Seorang kawan berkebangsaan Amerika memeliki seekor anjing putih. Bonnie, nama anjing tesebut, sangat sehat dan bersahabat. Bonnie menyambut saya dengan ramah setiap kali saya datang ke rumah kawan saya ini. Bulunya yang tebal, tubuhnya yang gemuk sehat dan kondisinya yang bersih menunjukkan betapa Bonnie memang terawat dengan baik. Pernah suatu kali ketika kawan saya mengantar saya dari tempatnya ke apartemen saya, Bonnie diajak. Kami melaju dalam mobil BMW kap terbuka berpenumpang tiga: kawan saya, saya sendiri dan Bonnie. ”She is a good girl”, demikian kawan saya ini selalu membanggakannya.
Bonnie ternyata bukan kelahiran Australia, melainkan Hongkong. Konon Bonnie dibawa dari Hongkong saat kawan saya menyelesaikan tugasnya di sana yang telah dilakukan selama tak kurang dari 12 tahun. Ini adalah bagian cerita yang menarik. Bonnie diterbangkan dengan pesawat yang ditumpangi kawan saya ini. Tak kurang dari 5000 dolar Australia dihabiskan untuk membawa Bonnie dari Hongkong ke Australia. Saat mencoba mengkonversinya ke Rupiah, saya tercengang. Bisa dibayangkan, untuk pulang ke Indonesia PP, saya hanya menghabiskan tidak lebih dari 1400 dolar Australia. Bonnie menghabiskan dana jauh lebih besar dari manusia ketika bepergian pada jarak yang sama. Tentu saja demikian karena perjalanannya akan melibatkan karantina, kandang yang khusus, pemberian obat penenang, oksigen dan pengecekan rutin selama perjalanan. Singkat cerita, seekor anjing bisa menghabiskan sangat banyak uang.
Seorang kawan lain yang sudah lama tinggal di Sydney punya cerita berbeda. Anjingnya harus dioperasi karena kerongkongannya tersedak tulang. Kawan ini melakukan kesalahan, memberi tulang matang (sudah dimasak) kepada anjingnya. Seharusnya, menurut kawan ini, anjing diberi tulang mentah. Ketika digigit, tulang matang itu retak dan tersangkut di kerongkongannya. Operasinya menghabiskan dana 7000 dolar Australia. Jangan coba konversi ke rupiah, Anda mungkin tidak percaya.

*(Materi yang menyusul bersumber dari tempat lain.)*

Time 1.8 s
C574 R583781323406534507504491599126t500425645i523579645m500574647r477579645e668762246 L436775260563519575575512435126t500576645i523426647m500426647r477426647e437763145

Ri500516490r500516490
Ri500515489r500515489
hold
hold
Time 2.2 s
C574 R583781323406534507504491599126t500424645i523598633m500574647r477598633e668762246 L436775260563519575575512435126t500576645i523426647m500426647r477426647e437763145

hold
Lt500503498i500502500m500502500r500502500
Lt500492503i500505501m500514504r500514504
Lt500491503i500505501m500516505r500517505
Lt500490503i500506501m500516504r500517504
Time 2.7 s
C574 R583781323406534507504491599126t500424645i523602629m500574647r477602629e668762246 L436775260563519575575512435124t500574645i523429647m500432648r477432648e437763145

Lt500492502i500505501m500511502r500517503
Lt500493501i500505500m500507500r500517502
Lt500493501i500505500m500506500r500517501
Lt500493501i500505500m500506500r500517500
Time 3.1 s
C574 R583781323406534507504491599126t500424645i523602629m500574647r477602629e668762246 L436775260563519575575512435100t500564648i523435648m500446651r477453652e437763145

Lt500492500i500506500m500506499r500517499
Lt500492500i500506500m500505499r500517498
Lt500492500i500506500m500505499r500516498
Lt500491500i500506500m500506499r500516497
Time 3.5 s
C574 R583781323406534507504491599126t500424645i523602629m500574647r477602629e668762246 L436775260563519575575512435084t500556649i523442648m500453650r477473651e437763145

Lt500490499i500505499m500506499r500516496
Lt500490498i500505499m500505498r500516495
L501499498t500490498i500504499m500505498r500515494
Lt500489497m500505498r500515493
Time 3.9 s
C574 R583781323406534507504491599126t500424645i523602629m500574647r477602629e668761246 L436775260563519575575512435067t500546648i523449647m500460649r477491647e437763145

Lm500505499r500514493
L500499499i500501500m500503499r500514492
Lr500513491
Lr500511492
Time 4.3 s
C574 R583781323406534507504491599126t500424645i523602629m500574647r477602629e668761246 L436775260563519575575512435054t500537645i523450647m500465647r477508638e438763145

Ketika Barack Obama, Presiden Amerika terpilih, melakukan koperensi pers, ada satu pertanyaan penting dari wartawan yang dibahas serius oleh Obama. Pertanyaan itu seputar anjing yang akan dimiliki Sasha dan Malia, anak-anak Obama yang sebentar lagi akan berkantor di Gedung Putih, Washington. Setengah berkelakar Obama mengatakan bahwa anjing menjadi salah satu prioritas dan merupakan program mendesak. Dia juga memaparkan kriteria yang diperlukan untuk anjing yang kelak akan menemani putri-putrinya di Gedung Putih. Konperensi pers ini disaksikan miliaran orang di seluruh dunia, dan anjing menjadi topik yang penting.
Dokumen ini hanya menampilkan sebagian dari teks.